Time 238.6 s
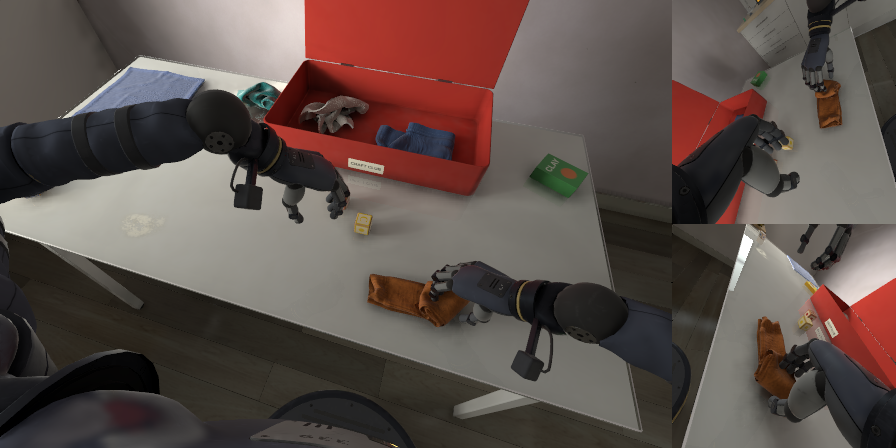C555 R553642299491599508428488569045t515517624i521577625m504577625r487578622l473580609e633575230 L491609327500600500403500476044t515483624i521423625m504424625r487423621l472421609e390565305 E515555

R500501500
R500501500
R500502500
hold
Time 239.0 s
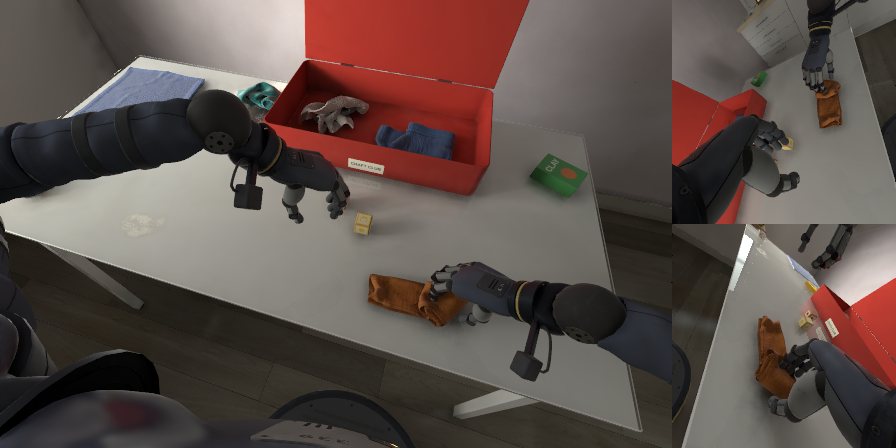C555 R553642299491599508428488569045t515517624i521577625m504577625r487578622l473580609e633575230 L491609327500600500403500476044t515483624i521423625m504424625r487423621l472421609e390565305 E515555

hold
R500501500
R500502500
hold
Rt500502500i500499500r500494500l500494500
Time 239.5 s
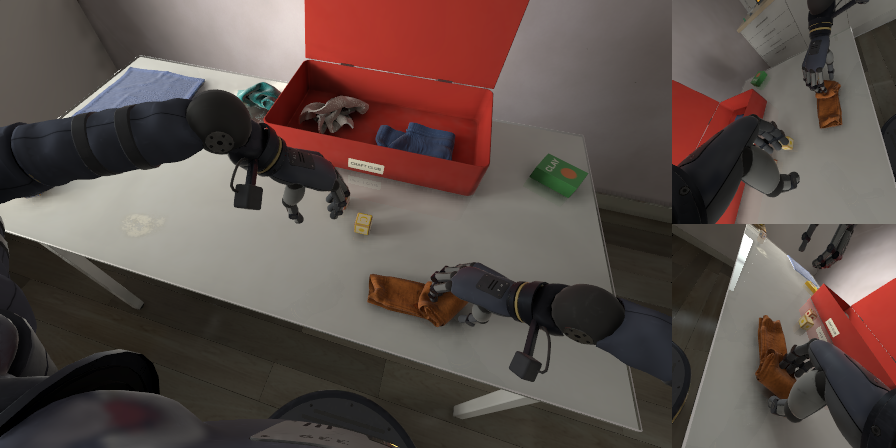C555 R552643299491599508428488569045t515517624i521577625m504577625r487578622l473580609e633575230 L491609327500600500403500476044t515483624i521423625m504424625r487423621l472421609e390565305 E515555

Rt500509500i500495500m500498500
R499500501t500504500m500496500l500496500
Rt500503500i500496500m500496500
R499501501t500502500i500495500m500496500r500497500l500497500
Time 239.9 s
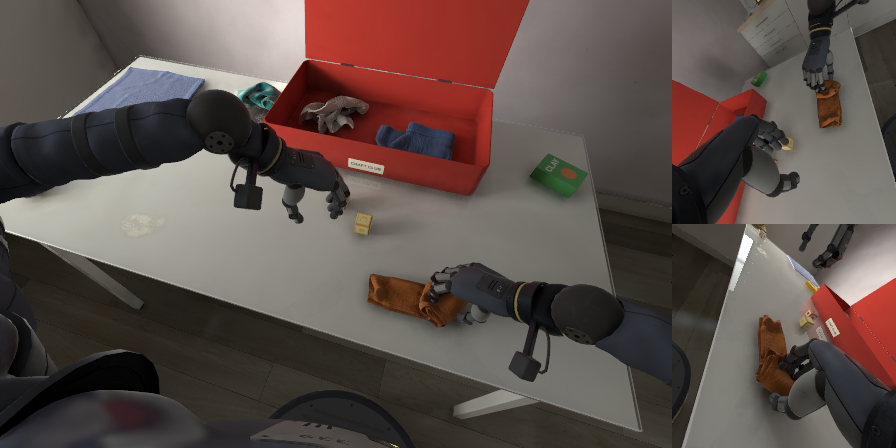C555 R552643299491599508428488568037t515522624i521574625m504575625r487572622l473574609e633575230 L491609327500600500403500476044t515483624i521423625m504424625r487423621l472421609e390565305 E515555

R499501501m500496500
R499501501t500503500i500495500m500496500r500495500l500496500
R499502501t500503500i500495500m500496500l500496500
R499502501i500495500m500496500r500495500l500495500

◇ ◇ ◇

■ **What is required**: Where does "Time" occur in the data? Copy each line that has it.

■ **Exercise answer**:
Time 238.6 s
Time 239.0 s
Time 239.5 s
Time 239.9 s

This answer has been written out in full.